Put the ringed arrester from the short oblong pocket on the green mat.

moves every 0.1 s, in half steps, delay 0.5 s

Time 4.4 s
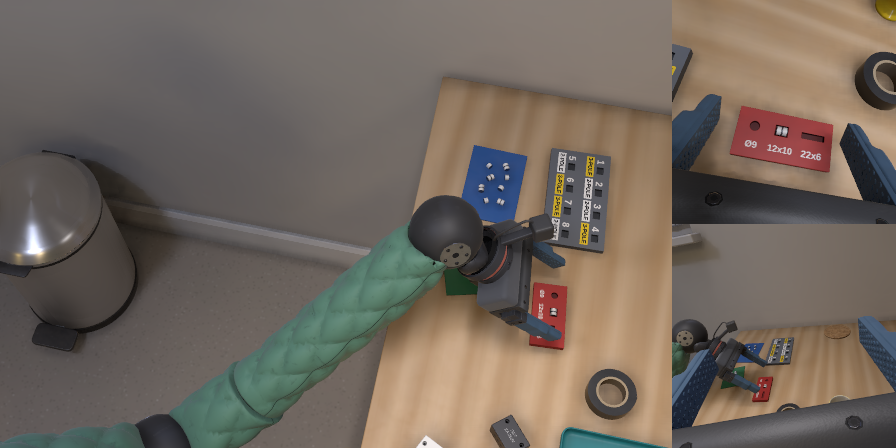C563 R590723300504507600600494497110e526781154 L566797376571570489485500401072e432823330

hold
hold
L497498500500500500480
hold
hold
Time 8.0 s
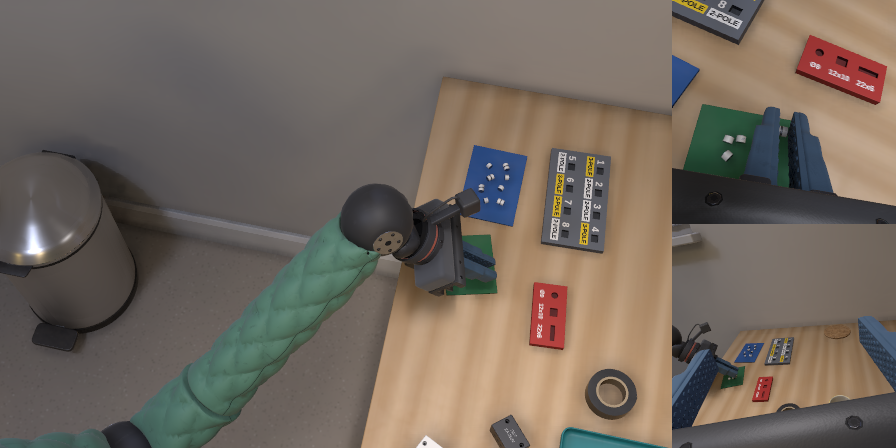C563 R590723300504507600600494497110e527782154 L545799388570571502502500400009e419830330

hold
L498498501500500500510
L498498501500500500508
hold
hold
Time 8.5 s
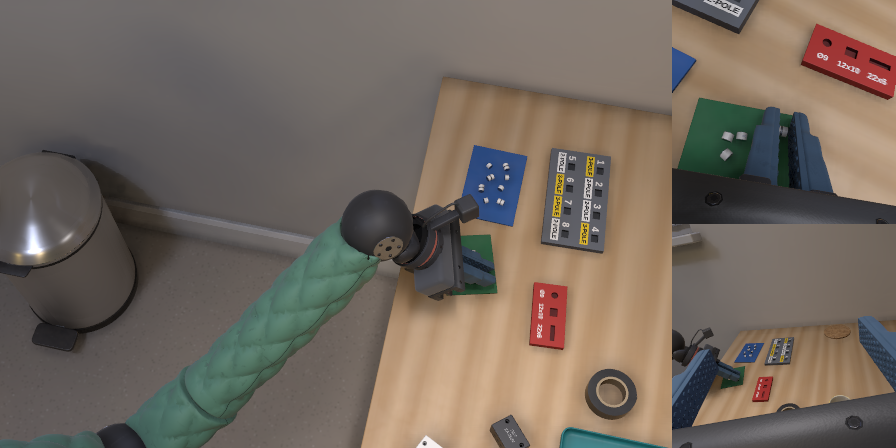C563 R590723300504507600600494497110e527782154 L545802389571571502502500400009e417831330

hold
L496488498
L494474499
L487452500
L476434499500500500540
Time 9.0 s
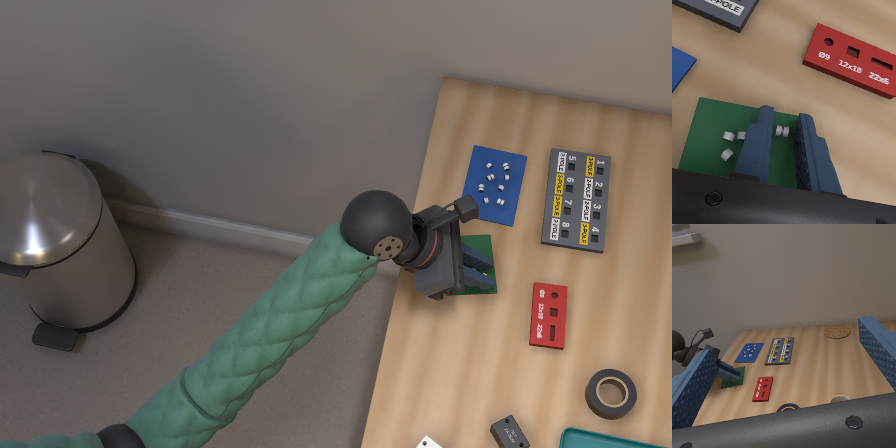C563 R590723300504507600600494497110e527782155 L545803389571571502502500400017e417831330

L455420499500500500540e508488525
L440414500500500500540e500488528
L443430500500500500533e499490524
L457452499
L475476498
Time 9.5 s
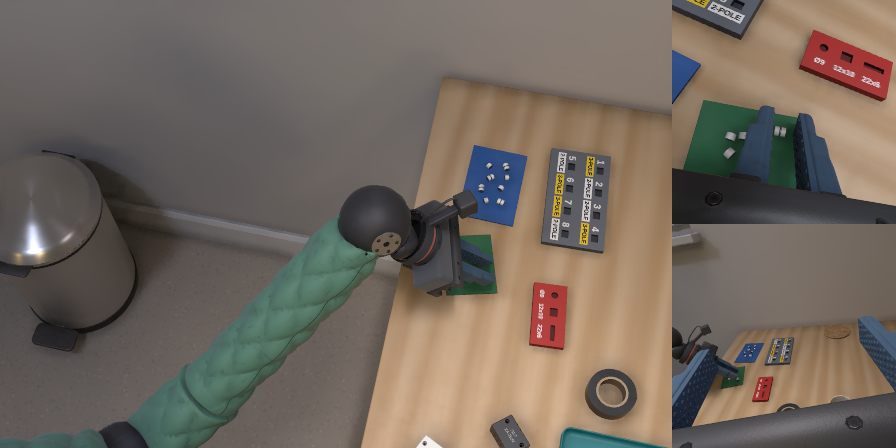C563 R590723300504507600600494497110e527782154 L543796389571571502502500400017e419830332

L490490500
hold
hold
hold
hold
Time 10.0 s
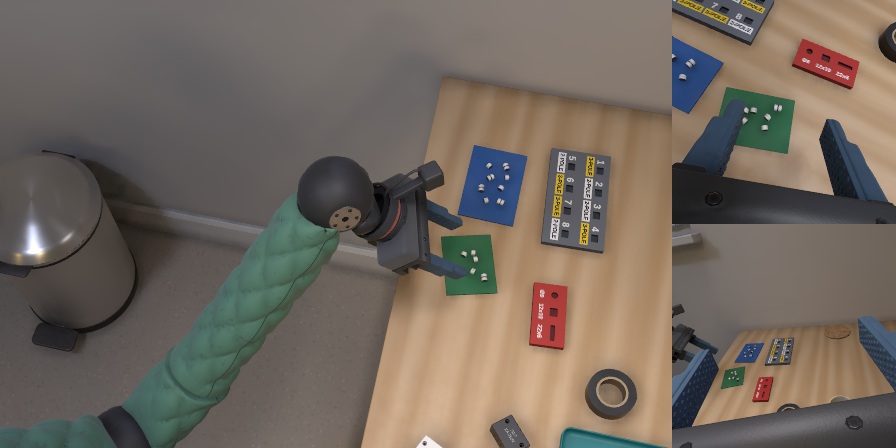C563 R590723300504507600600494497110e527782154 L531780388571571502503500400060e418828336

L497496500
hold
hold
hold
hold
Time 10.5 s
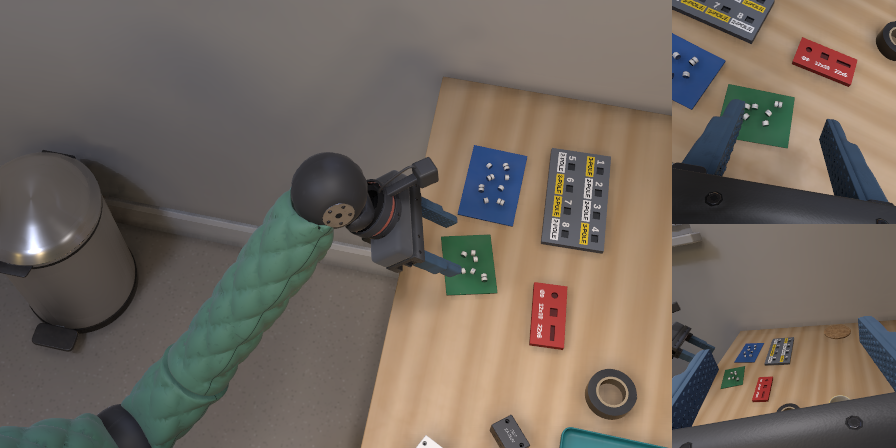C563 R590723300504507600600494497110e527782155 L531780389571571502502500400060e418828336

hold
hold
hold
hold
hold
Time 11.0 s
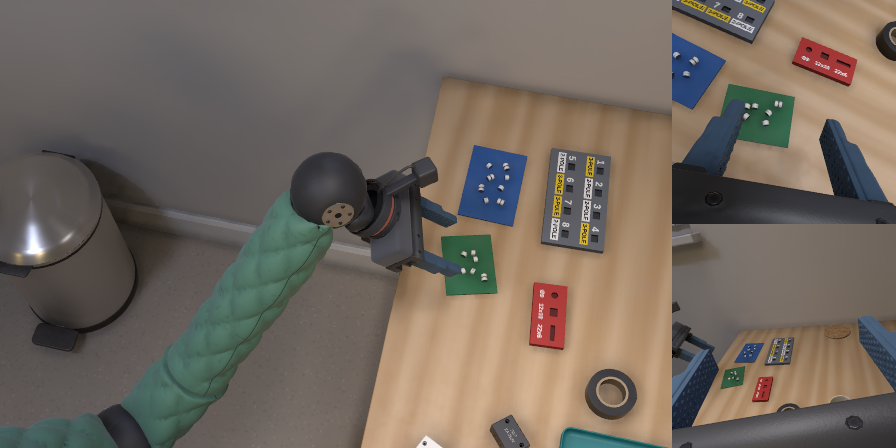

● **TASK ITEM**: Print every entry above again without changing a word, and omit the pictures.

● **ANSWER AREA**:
Put the ringed arrester from the short oblong pocket on the green mat.

moves every 0.1 s, in half steps, delay 0.5 s

Time 4.4 s
C563 R590723300504507600600494497110e526781154 L566797376571570489485500401072e432823330

hold
hold
L497498500500500500480
hold
hold
Time 8.0 s
C563 R590723300504507600600494497110e527782154 L545799388570571502502500400009e419830330

hold
L498498501500500500510
L498498501500500500508
hold
hold
Time 8.5 s
C563 R590723300504507600600494497110e527782154 L545802389571571502502500400009e417831330

hold
L496488498
L494474499
L487452500
L476434499500500500540
Time 9.0 s
C563 R590723300504507600600494497110e527782155 L545803389571571502502500400017e417831330

L455420499500500500540e508488525
L440414500500500500540e500488528
L443430500500500500533e499490524
L457452499
L475476498
Time 9.5 s
C563 R590723300504507600600494497110e527782154 L543796389571571502502500400017e419830332

L490490500
hold
hold
hold
hold
Time 10.0 s
C563 R590723300504507600600494497110e527782154 L531780388571571502503500400060e418828336

L497496500
hold
hold
hold
hold
Time 10.5 s
C563 R590723300504507600600494497110e527782155 L531780389571571502502500400060e418828336

hold
hold
hold
hold
hold
Time 11.0 s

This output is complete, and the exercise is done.